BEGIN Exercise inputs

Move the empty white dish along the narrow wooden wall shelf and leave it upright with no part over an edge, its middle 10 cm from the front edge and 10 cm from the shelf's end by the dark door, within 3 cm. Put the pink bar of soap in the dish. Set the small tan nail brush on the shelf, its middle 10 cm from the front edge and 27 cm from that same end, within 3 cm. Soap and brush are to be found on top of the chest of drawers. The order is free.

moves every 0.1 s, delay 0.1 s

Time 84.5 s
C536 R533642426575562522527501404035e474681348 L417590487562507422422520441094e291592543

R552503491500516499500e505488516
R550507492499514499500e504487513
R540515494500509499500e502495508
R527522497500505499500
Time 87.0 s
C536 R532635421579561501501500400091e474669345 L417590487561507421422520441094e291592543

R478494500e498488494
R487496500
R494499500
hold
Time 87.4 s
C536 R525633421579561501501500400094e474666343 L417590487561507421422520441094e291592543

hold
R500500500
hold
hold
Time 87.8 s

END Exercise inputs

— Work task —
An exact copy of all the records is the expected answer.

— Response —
Move the empty white dish along the narrow wooden wall shelf and leave it upright with no part over an edge, its middle 10 cm from the front edge and 10 cm from the shelf's end by the dark door, within 3 cm. Put the pink bar of soap in the dish. Set the small tan nail brush on the shelf, its middle 10 cm from the front edge and 27 cm from that same end, within 3 cm. Soap and brush are to be found on top of the chest of drawers. The order is free.

moves every 0.1 s, delay 0.1 s

Time 84.5 s
C536 R533642426575562522527501404035e474681348 L417590487562507422422520441094e291592543

R552503491500516499500e505488516
R550507492499514499500e504487513
R540515494500509499500e502495508
R527522497500505499500
Time 87.0 s
C536 R532635421579561501501500400091e474669345 L417590487561507421422520441094e291592543

R478494500e498488494
R487496500
R494499500
hold
Time 87.4 s
C536 R525633421579561501501500400094e474666343 L417590487561507421422520441094e291592543

hold
R500500500
hold
hold
Time 87.8 s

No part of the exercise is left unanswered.